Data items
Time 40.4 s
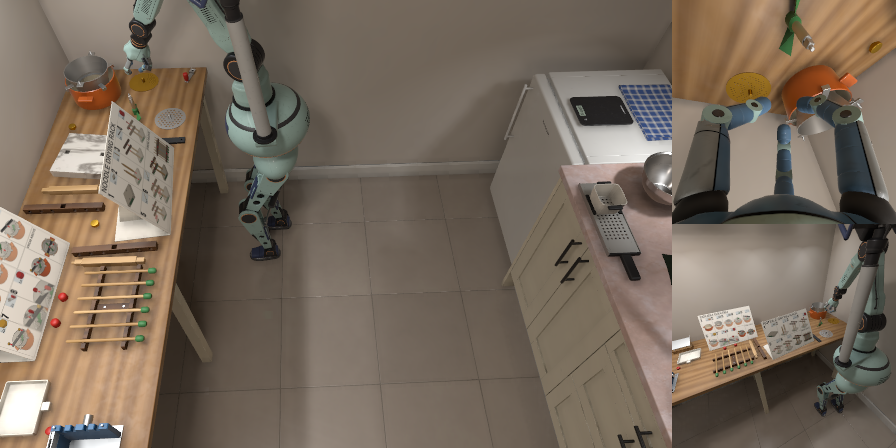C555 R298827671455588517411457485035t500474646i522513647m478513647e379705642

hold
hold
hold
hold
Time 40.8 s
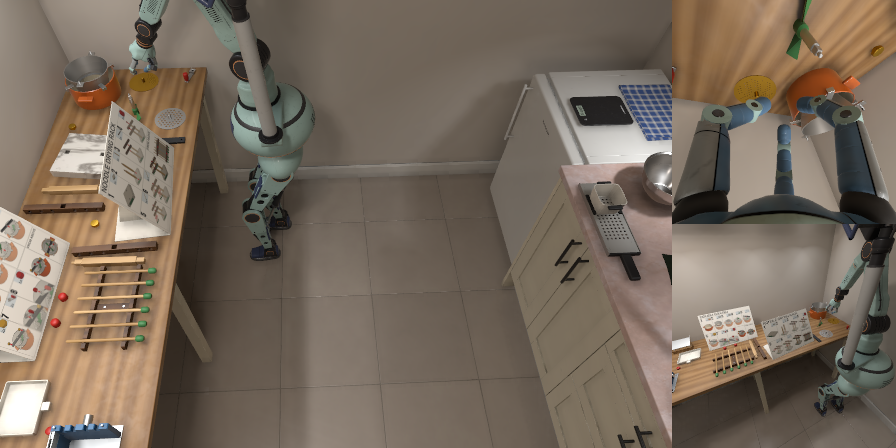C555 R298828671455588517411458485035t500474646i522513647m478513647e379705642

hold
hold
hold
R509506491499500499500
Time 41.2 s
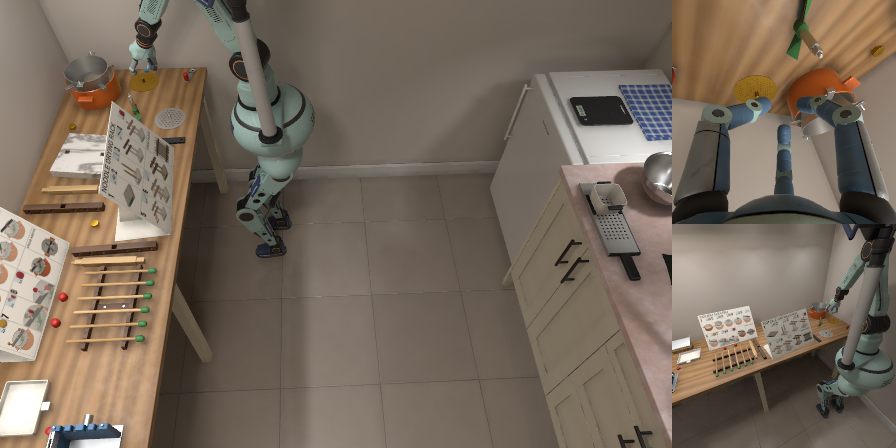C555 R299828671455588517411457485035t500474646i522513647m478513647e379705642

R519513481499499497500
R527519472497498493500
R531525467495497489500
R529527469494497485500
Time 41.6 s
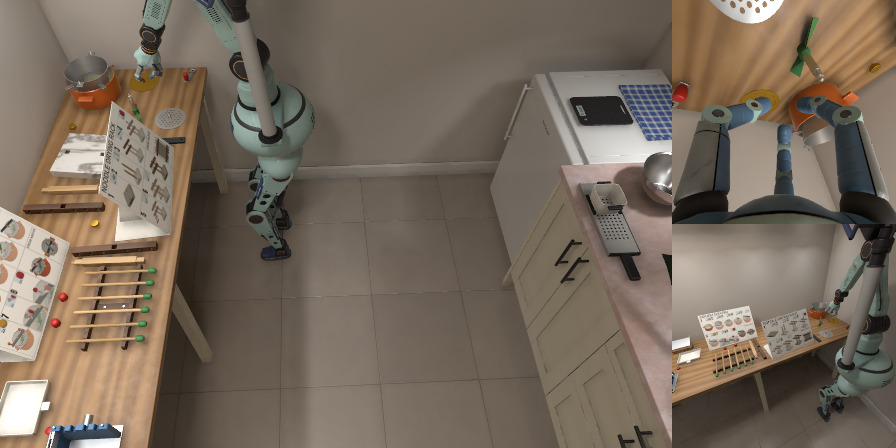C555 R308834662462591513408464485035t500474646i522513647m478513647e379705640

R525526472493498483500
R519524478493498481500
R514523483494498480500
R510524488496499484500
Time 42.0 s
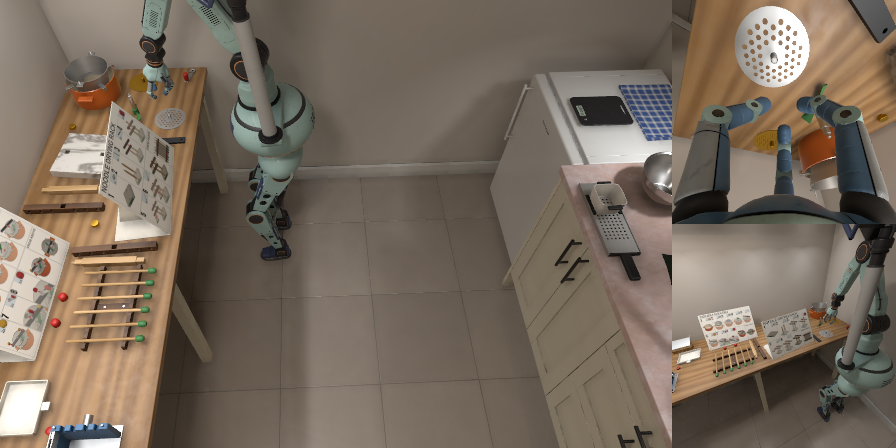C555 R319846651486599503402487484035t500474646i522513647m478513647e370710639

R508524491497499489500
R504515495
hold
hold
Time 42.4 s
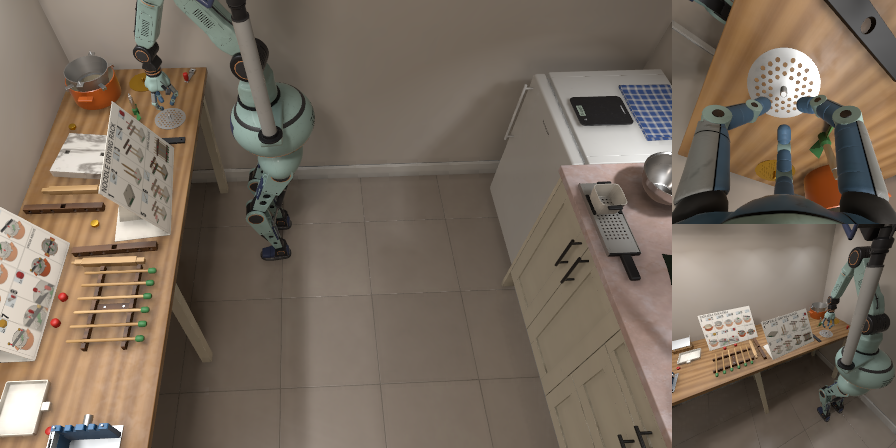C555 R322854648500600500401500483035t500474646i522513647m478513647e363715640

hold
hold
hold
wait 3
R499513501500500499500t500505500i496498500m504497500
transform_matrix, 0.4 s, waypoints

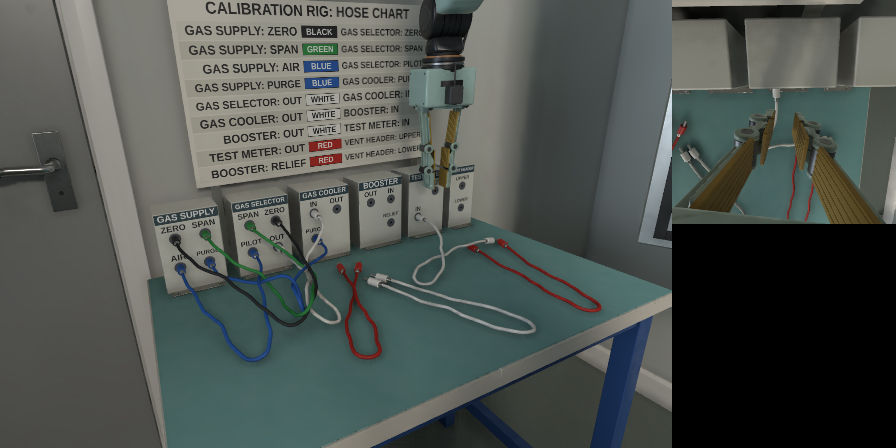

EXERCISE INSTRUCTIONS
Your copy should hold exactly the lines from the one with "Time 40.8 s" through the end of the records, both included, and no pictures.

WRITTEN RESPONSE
Time 40.8 s
C555 R298828671455588517411458485035t500474646i522513647m478513647e379705642

hold
hold
hold
R509506491499500499500
Time 41.2 s
C555 R299828671455588517411457485035t500474646i522513647m478513647e379705642

R519513481499499497500
R527519472497498493500
R531525467495497489500
R529527469494497485500
Time 41.6 s
C555 R308834662462591513408464485035t500474646i522513647m478513647e379705640

R525526472493498483500
R519524478493498481500
R514523483494498480500
R510524488496499484500
Time 42.0 s
C555 R319846651486599503402487484035t500474646i522513647m478513647e370710639

R508524491497499489500
R504515495
hold
hold
Time 42.4 s
C555 R322854648500600500401500483035t500474646i522513647m478513647e363715640

hold
hold
hold
wait 3
R499513501500500499500t500505500i496498500m504497500
transform_matrix, 0.4 s, waypoints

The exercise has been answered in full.